Last week, the Senate of my home state, Virginia, voted unanimously to prohibit public colleges and universities in the Commonwealth from giving preferential treatment to applicants related to alumni or donors. A similar bill is working its way through Virginia’s House of Delegates. 


The legislation would make Virginia the second state, after Colorado, to ban legacy preferences. Senators Tim Kaine (D-Va.) and Todd Young (R-Ind.) have introduced similar legislation in Congress.


Unanimous agreement on any bill is rare in today’s polarized political climate, perhaps even suspicious. With some legislation there is more than meets the eye. In this case there might be less.


Legacy preferences have come into scrutiny in the wake of the Supreme Court decision outlawing racial preferences in the case involving Harvard and UNC-Chapel Hill. That is a good thing. I have previously described legacy preferences as a kind of transfer of property, similar to country club membership being passed on to the next generation, a characterization subsequently quoted in a New York Times editorial. 


Legacy preferences are far less defensible than racial preferences. That explains the unanimous vote. One can certainly question racial preferences, but they were devised for a laudable goal, intended to redress past discrimination by increasing access to previously underrepresented groups. In contrast, legacy preferences serve to protect privilege. What public official, even those who have benefitted from legacy preference themselves, is going to defend the practice?


Giving preference to legacy applicants is questionable for any college or university, but the practice is particularly pernicious at public universities, which are supposed to serve all the residents of their state. I say this recognizing that cuts in state funding for higher education have led many flagship public universities to seek out-of-state students as a means of bringing in revenue.


So the bill has a worthy purpose. I find myself wondering, however, especially in light of the unanimous vote, whether it is nothing more than feel-good political theater.


Both legacy preferences and racial preferences impact a small number of institutions. At the vast majority of colleges and universities, any applicant judged qualified for admission is admitted. It is only at a certain level of selectivity where admission becomes zero-sum, where admitting one applicant means that another qualified applicant loses a slot.  


A report in December from the National Center for Education Sciences reported that 578 institutions consider legacy status in the admissions process, but only about ten percent of those admit fewer than 25 percent of their applicants. At most colleges giving preference to legacy applicants does not disadvantage other applicants.


In Virginia there are only three public universities potentially selective enough for legacy preferences to have significant impact in admission. One of those, Virginia Tech, announced last fall that it would no longer consider legacy status in its admission process.

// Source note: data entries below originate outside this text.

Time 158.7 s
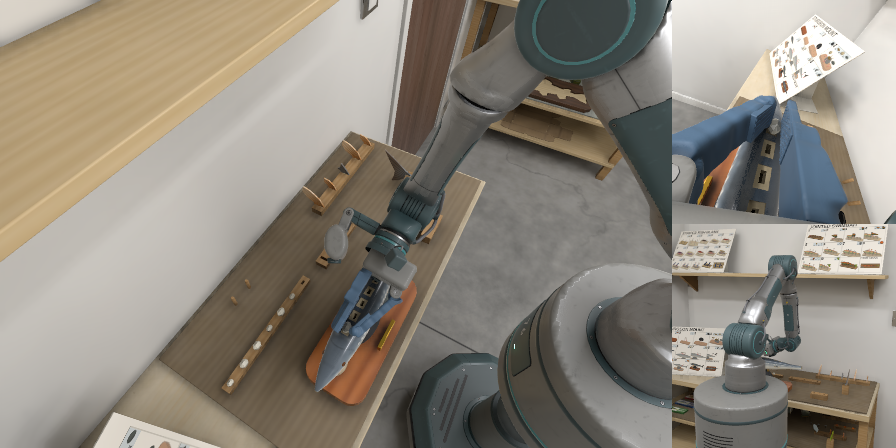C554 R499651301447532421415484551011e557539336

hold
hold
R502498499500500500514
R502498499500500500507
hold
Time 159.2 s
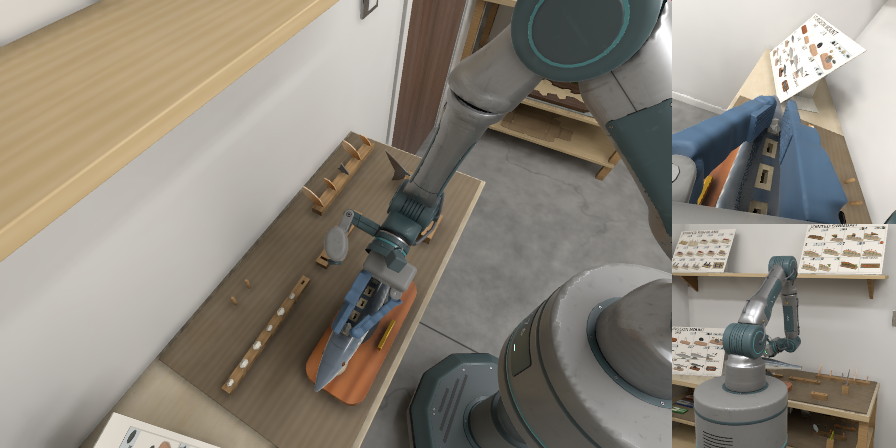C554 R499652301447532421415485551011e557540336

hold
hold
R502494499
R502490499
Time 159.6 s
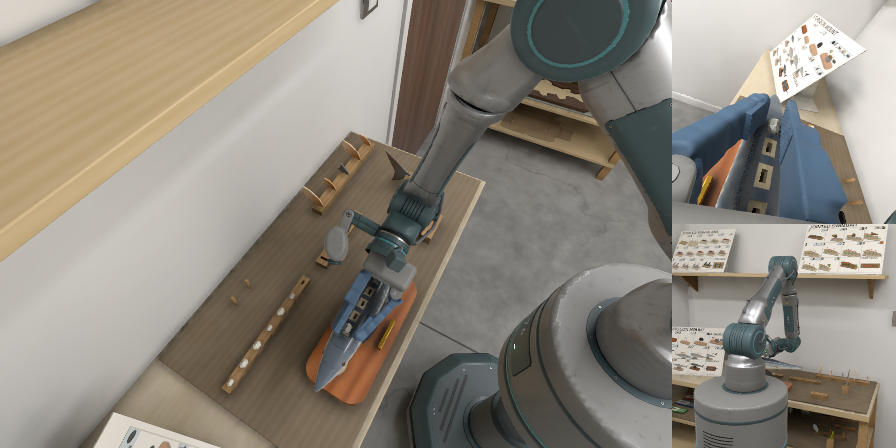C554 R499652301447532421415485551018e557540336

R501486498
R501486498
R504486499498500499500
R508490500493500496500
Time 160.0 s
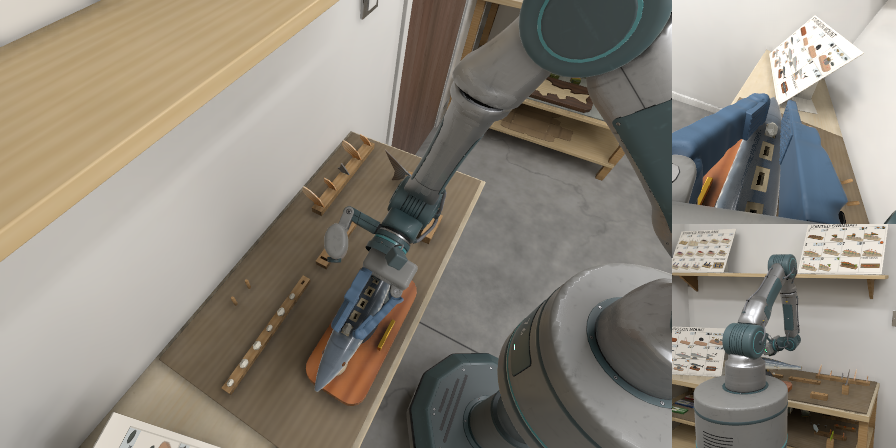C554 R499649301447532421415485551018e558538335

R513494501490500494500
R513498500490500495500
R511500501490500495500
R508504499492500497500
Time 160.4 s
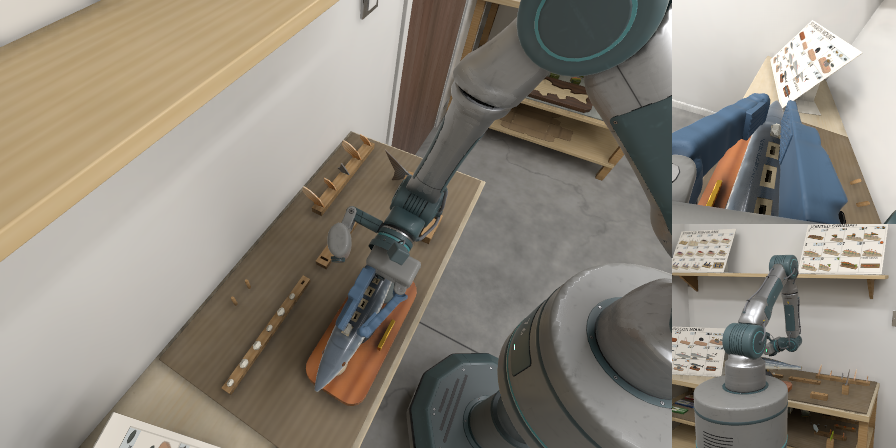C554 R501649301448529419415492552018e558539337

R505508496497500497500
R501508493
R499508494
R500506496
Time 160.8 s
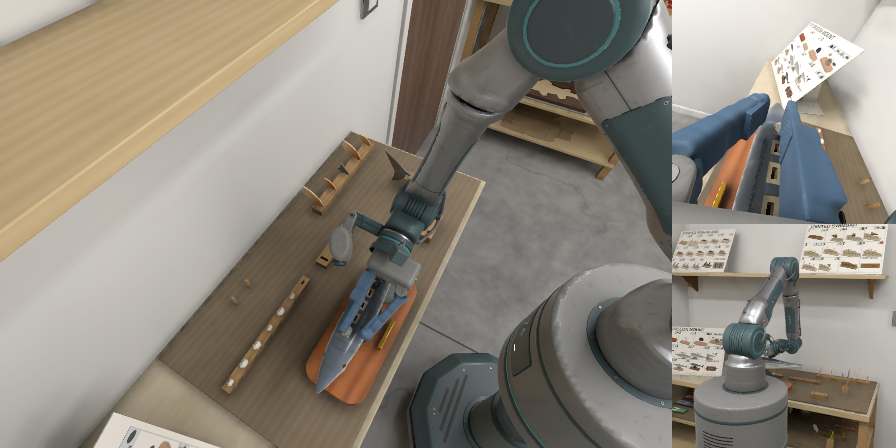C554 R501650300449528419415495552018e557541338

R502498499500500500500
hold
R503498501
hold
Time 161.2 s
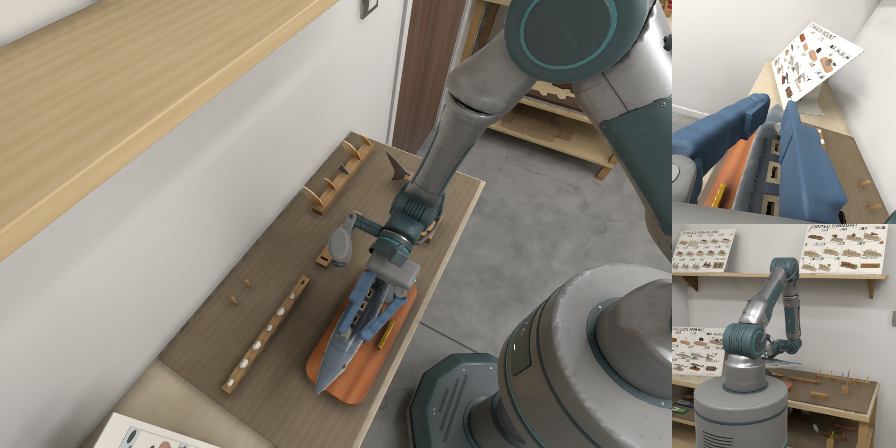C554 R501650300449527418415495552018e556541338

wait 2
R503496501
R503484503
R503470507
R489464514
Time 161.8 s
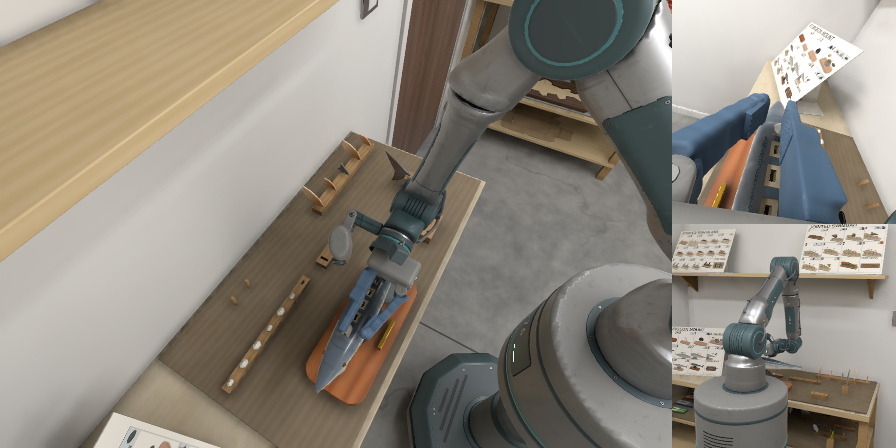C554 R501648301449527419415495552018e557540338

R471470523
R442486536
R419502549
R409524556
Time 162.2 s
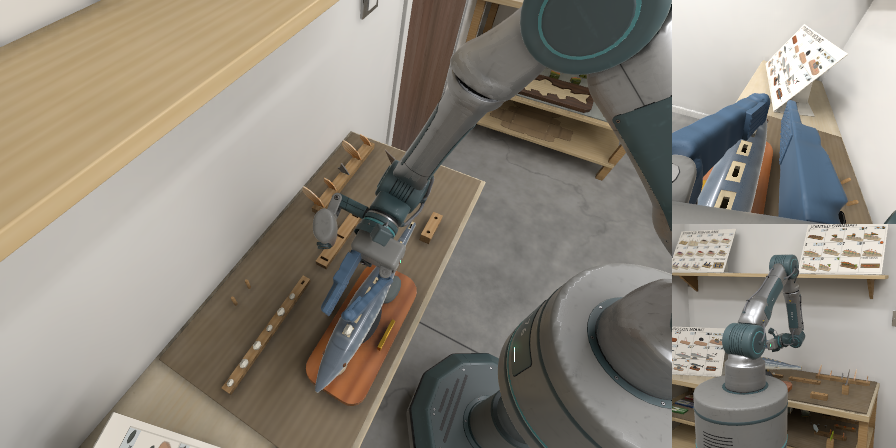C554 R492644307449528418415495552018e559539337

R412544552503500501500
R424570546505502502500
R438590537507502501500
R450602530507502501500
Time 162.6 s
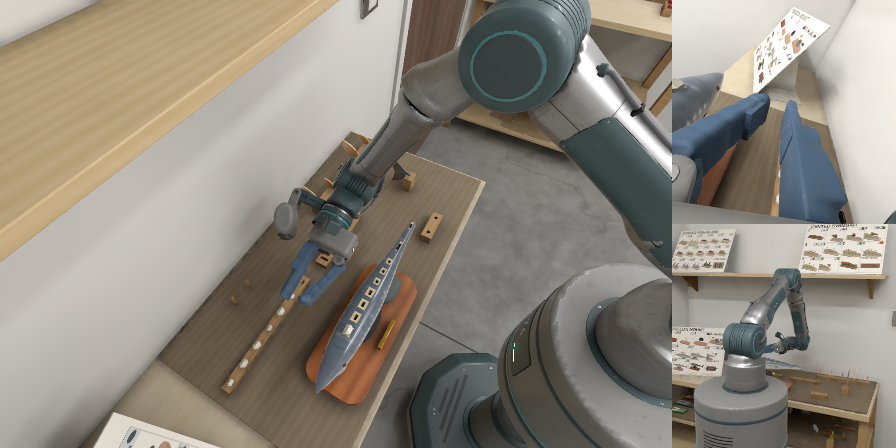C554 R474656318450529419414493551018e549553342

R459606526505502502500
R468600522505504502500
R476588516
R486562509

That leaves William & Mary and the University of Virginia, the two most selective publics in the Commonwealth, both considered to be “public Ivies.” In the wake of the Supreme Court decision on race-based admission and the subsequent scrutiny on legacy admission, U.Va. removed legacy status as a box to be checked on its application, but did add an essay allowing applicants to write about a “personal or historic” connection with the university and how that may have influenced them. 


William & Mary released a statement that its competitive admissions process includes consideration of “indicators of an individual’s propensity to enroll.” Legacy status is one of those factors, as is seeking an interview or visiting campus. That suggests that W&M sees legacy status as a potential measure of demonstrated interest.


During my nearly 40 years as a college counselor, those two schools have been among the most popular choices for my students, and I have never seen legacy status provide a huge boost at either of them. U.Va. has always considered out-of-state legacy applicants as if they were in-state students, but I have never seen a “bump” for in-state legacies. At one point there was a process at U.Va. for political cases and students with connections that operated outside the admissions office, but I don’t see any evidence that it continues today. If legacy applicants receive any consideration at either place, it is at the margins.


The hidden issue, of course, is the “preferences for me, but not for thee” mindset. At one private college I’m aware of, alumni would complain about the college admitting risky applicants (which it did a great job successfully educating), only to want to make an exception for weak applicants from their own families or friends’ children. I also remember hearing about a powerful state legislator who threatened to cut one university’s state funding if it didn’t admit a weak but connected applicant who happened to be a constituent. 


Will the same legislators who unanimously voted to outlaw legacy preferences practice what they preach and no longer exercise political clout by advocating for politically-connected applicants? That may be the real legacy that needs to be abolished.